Site information
- Type: Army

Location
- Coordinates: 15°39′11″N 108°24′29″E﻿ / ﻿15.653°N 108.408°E

Site history
- Built: 1968
- In use: 1968–71
- Battles/wars: Vietnam War

Garrison information
- Occupants: 196th Light Infantry Brigade

= Firebase Hawk Hill =

Firebase Hawk Hill (also known as Blackhawk Hill, Hill 29, Landing Zone Golden Rose and Landing Zone Porazzo) is a former U.S. Army firebase northwest of Tam Kỳ in Quang Nam Province, central Vietnam.

==History==
The base was located west of Highway 1, 12 km northwest of Tam Kỳ and 16 km southeast of Landing Zone Baldy.

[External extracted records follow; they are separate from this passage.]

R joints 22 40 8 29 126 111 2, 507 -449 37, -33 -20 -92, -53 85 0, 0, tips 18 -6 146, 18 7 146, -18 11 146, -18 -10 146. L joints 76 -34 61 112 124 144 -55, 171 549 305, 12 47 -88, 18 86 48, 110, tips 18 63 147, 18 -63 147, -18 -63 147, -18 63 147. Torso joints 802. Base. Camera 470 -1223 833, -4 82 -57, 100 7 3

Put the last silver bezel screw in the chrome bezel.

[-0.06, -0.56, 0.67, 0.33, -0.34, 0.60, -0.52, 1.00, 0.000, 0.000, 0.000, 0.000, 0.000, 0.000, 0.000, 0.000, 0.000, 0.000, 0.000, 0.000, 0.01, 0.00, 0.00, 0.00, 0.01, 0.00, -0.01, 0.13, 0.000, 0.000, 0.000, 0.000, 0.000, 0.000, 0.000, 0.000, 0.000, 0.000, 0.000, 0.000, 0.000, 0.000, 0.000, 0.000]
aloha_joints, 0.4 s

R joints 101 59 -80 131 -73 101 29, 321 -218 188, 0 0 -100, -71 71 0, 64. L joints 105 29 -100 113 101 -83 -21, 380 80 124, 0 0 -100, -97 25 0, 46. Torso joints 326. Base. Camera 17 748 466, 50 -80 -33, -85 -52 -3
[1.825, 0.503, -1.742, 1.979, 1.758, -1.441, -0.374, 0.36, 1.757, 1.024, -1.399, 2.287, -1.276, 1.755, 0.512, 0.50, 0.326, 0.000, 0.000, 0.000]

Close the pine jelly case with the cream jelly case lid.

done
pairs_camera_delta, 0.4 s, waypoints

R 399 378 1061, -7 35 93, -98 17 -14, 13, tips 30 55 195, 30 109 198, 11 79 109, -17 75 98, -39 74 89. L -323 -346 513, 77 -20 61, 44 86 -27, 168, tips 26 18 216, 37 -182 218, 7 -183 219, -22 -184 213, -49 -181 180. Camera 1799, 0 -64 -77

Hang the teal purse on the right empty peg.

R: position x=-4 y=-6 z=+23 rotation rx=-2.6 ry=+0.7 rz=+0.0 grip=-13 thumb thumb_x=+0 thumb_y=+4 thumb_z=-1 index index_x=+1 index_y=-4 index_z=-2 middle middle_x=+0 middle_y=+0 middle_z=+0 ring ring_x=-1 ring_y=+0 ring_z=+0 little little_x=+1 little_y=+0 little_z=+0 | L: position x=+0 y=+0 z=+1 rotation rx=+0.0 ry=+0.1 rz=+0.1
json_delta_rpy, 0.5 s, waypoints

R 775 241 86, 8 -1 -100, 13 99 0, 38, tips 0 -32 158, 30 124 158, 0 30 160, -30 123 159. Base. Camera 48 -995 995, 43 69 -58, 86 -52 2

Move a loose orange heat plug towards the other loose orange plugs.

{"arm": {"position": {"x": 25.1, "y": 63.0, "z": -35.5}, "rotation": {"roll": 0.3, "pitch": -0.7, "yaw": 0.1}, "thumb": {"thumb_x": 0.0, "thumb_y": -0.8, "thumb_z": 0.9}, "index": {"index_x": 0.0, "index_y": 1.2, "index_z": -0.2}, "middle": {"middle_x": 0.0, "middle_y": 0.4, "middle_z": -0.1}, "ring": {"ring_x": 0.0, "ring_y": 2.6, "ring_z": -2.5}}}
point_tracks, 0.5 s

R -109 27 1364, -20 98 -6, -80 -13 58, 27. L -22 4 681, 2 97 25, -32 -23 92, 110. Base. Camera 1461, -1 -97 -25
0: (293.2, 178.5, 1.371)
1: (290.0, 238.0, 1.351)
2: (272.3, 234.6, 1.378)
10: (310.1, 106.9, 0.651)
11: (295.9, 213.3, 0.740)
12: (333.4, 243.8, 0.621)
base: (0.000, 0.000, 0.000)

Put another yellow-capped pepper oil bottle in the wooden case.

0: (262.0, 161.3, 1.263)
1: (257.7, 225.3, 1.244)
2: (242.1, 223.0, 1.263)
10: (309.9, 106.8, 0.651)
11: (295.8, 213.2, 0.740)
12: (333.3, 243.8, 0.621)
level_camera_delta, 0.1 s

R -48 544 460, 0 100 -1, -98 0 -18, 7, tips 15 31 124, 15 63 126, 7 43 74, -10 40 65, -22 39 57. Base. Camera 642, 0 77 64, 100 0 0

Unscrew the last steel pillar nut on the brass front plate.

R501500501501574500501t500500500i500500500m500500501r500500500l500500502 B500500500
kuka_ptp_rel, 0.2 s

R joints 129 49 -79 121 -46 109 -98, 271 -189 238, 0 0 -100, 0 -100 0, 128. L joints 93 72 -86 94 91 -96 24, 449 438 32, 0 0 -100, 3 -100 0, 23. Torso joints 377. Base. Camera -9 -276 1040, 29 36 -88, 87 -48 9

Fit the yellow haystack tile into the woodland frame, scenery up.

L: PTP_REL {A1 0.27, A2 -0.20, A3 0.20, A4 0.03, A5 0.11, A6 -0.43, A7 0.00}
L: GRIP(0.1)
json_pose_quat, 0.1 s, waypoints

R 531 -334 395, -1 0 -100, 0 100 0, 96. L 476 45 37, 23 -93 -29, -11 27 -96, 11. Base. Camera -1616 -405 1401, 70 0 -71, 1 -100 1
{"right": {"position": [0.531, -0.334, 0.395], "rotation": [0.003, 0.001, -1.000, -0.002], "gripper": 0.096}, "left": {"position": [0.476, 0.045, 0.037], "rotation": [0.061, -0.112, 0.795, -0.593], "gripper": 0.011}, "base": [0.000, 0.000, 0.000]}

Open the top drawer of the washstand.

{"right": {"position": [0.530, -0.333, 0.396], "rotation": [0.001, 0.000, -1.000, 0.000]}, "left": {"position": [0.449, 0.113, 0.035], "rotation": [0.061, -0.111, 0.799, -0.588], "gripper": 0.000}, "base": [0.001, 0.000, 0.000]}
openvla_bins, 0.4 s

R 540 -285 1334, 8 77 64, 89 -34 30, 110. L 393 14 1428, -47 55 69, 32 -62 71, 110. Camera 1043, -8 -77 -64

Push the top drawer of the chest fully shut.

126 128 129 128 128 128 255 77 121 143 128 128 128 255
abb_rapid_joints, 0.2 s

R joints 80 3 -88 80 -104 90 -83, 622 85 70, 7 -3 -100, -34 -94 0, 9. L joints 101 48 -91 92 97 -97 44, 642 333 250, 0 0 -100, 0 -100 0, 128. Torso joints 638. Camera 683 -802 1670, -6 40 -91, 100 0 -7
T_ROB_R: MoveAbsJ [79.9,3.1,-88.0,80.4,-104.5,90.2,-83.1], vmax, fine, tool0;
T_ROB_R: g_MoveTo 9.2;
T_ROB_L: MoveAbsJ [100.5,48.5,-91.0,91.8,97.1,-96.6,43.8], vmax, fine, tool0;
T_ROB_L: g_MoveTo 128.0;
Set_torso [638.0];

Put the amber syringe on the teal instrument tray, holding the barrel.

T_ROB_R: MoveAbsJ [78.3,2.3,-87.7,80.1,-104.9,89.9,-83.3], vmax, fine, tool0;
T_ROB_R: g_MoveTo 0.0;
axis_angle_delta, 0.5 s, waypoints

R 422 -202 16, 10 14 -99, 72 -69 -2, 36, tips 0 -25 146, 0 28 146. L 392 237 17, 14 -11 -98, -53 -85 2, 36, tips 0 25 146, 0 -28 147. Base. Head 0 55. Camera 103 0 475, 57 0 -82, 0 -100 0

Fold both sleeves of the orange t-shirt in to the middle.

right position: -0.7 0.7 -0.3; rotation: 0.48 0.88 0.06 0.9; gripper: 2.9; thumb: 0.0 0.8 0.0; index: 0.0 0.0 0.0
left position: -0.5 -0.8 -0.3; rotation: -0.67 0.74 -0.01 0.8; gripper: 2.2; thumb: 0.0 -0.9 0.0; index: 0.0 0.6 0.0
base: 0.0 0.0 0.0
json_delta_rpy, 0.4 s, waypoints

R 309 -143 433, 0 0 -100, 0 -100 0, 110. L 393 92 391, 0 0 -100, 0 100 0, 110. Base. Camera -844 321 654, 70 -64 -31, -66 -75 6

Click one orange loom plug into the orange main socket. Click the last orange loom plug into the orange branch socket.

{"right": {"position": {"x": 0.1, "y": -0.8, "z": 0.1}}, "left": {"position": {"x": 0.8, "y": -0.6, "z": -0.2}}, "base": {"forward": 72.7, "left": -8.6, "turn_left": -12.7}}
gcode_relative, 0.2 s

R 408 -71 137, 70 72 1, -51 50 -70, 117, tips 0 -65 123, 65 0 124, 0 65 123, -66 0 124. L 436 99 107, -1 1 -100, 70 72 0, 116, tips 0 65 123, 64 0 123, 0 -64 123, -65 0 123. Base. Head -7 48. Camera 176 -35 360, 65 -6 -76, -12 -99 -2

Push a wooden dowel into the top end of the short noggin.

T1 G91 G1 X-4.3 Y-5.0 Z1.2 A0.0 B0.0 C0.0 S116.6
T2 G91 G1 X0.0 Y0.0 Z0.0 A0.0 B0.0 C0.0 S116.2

The 1st Squadron, 1st Cavalry Regiment and the 3rd Battalion, 16th Artillery were based at Hawk Hill in 1968.

The 236th Medical Detachment flying medevac helicopters used Hawk Hill as their main remote site.

SP4 Donald Sloat of the 1st Infantry Regiment operating out of the base would be posthumously awarded the Medal of Honor for his actions on 17 January 1970.

==Current use==
The area is now a major People's Army of Vietnam base.